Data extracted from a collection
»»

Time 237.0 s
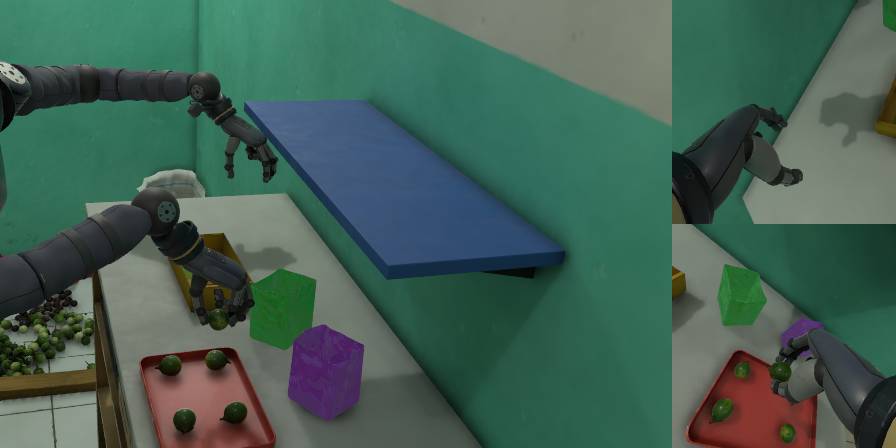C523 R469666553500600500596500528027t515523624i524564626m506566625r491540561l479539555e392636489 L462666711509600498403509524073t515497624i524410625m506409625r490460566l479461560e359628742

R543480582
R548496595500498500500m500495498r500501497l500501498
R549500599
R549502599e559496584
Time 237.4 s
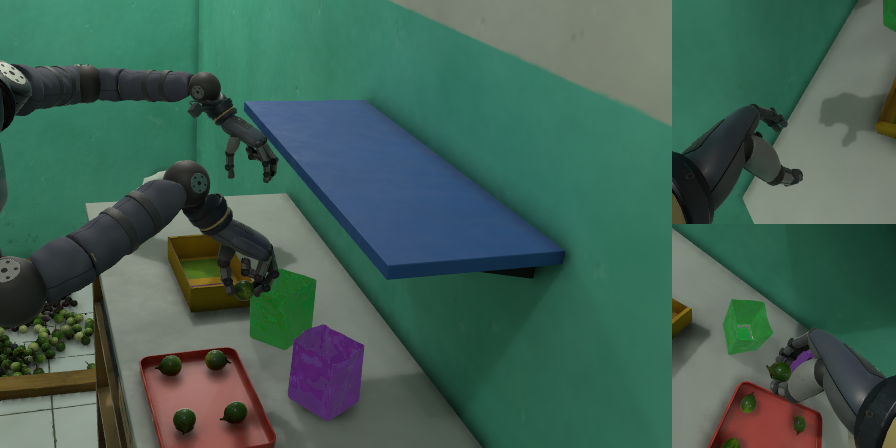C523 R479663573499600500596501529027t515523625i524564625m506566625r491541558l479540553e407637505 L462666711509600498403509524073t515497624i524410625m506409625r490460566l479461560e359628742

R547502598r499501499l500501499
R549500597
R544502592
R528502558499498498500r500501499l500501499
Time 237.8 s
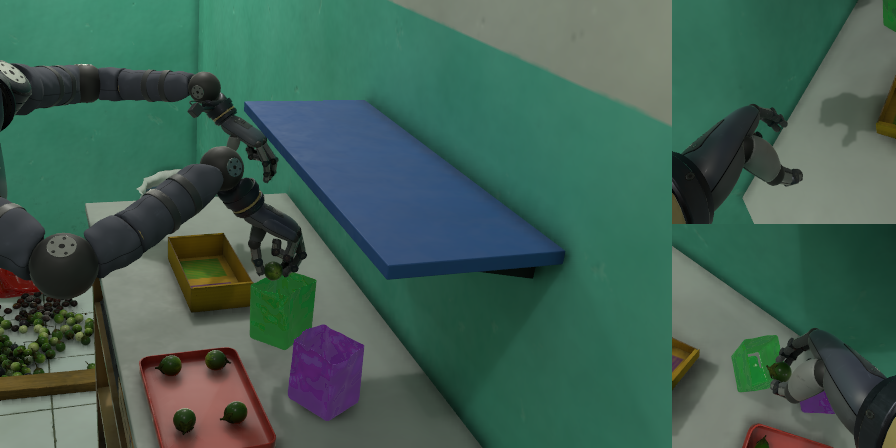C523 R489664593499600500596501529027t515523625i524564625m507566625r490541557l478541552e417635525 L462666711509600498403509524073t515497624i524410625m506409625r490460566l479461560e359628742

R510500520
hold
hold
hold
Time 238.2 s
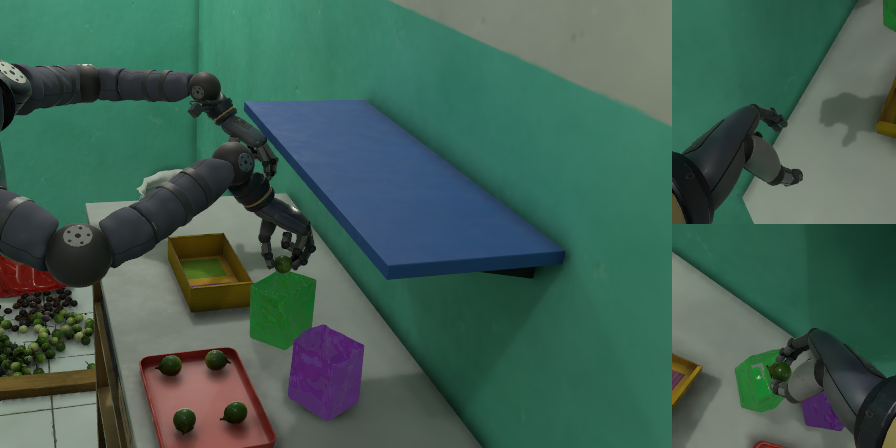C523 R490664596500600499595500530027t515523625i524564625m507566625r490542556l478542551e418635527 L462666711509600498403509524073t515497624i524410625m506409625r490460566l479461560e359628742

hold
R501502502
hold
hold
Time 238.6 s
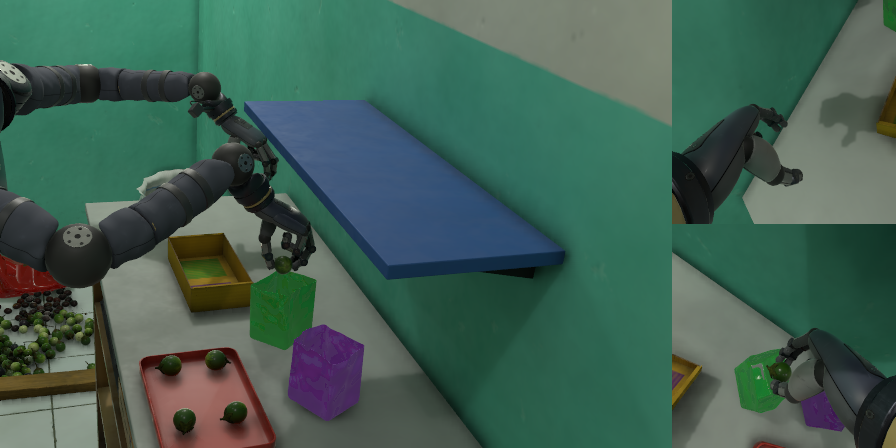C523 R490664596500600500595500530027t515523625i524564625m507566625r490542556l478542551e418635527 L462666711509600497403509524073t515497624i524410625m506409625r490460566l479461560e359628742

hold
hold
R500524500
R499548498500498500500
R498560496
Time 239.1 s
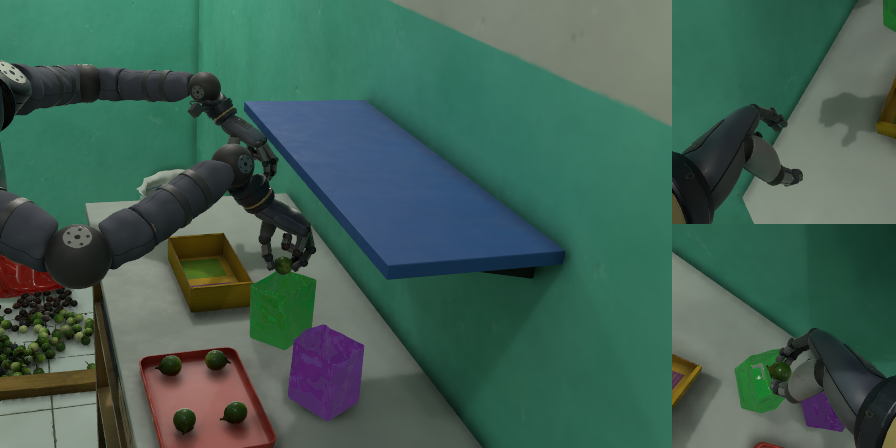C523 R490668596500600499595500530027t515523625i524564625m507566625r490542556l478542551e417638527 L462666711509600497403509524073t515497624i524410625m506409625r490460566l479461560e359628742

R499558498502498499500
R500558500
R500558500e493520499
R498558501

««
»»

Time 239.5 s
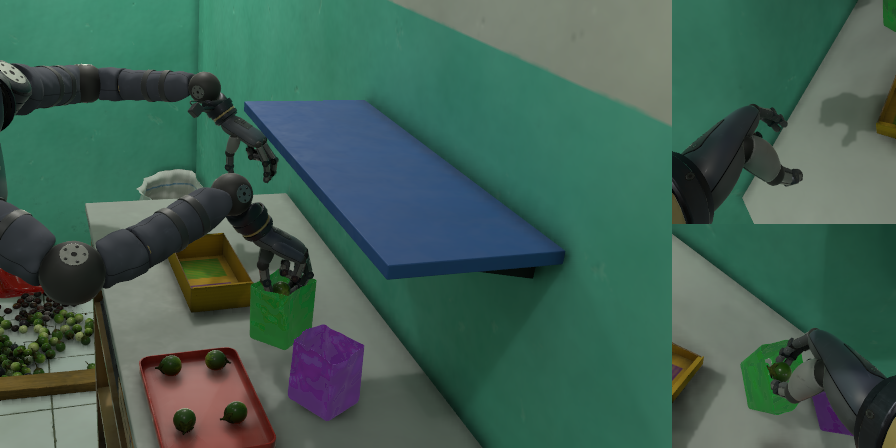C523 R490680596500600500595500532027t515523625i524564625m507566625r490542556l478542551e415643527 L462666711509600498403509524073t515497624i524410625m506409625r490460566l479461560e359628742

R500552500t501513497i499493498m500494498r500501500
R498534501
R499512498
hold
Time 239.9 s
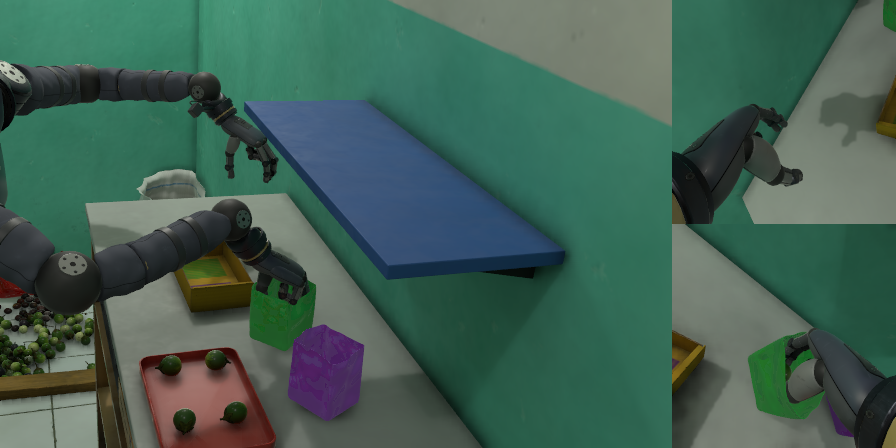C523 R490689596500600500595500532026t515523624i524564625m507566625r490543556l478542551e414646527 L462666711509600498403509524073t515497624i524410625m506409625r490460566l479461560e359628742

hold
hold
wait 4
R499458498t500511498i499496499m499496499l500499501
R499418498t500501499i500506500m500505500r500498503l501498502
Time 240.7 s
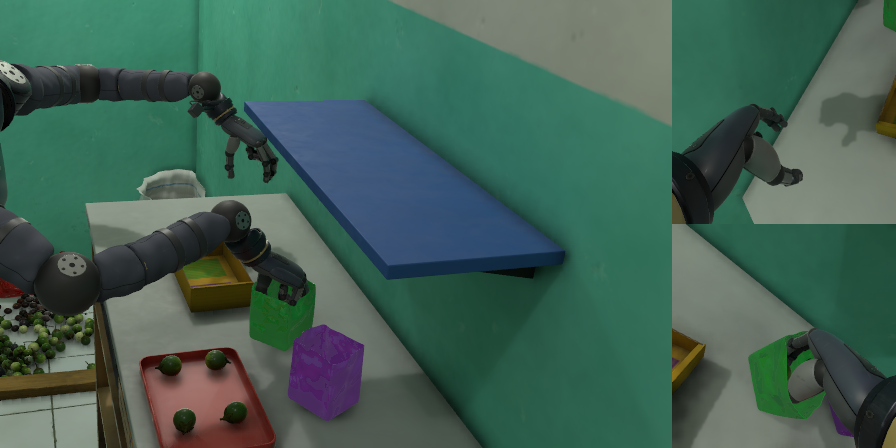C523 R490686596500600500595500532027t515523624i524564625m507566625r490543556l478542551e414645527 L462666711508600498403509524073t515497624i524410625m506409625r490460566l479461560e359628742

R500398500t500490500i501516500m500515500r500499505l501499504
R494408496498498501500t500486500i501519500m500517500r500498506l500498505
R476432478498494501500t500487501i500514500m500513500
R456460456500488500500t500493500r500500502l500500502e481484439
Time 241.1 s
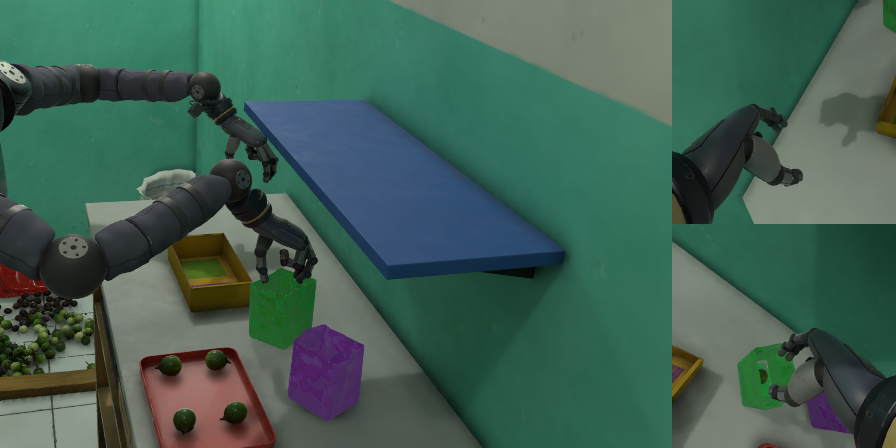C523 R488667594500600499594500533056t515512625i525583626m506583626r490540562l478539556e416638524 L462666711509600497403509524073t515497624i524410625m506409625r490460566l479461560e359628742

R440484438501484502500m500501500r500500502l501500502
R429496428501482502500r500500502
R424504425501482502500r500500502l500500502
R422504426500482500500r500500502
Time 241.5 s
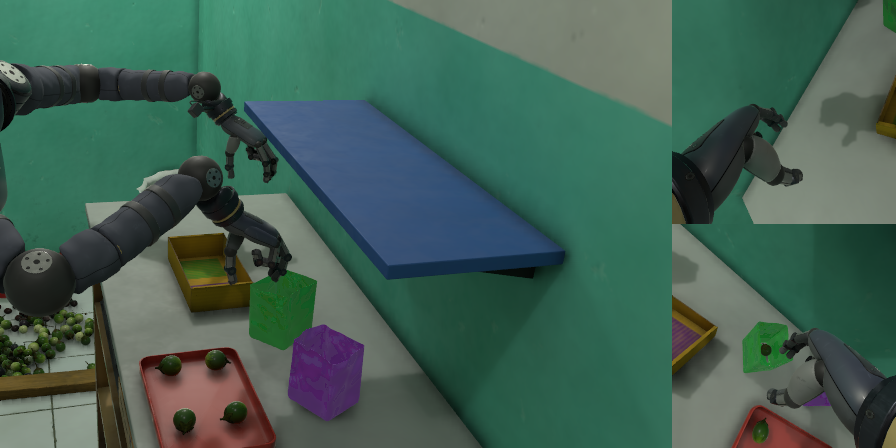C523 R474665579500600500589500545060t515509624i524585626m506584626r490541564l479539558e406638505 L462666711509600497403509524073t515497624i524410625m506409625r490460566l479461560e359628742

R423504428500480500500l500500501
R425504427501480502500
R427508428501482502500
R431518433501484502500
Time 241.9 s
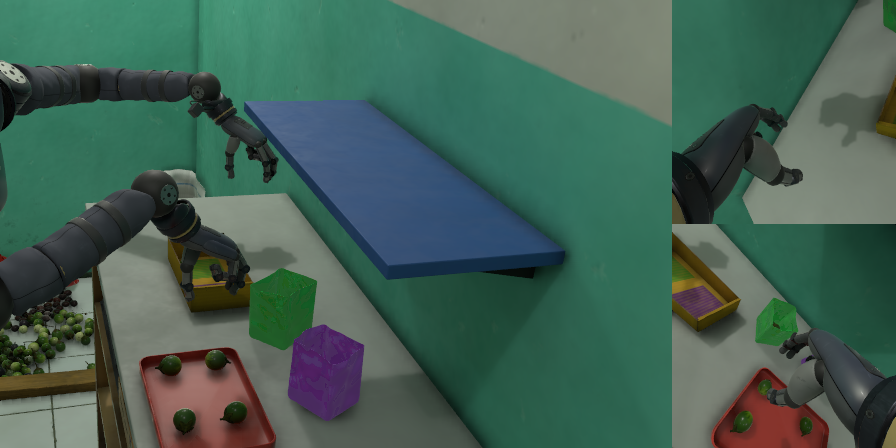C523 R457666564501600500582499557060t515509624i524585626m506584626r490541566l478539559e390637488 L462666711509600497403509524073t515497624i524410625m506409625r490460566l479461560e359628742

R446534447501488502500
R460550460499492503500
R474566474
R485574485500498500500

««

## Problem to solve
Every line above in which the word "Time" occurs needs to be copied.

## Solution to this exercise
Time 237.0 s
Time 237.4 s
Time 237.8 s
Time 238.2 s
Time 238.6 s
Time 239.1 s
Time 239.5 s
Time 239.9 s
Time 240.7 s
Time 241.1 s
Time 241.5 s
Time 241.9 s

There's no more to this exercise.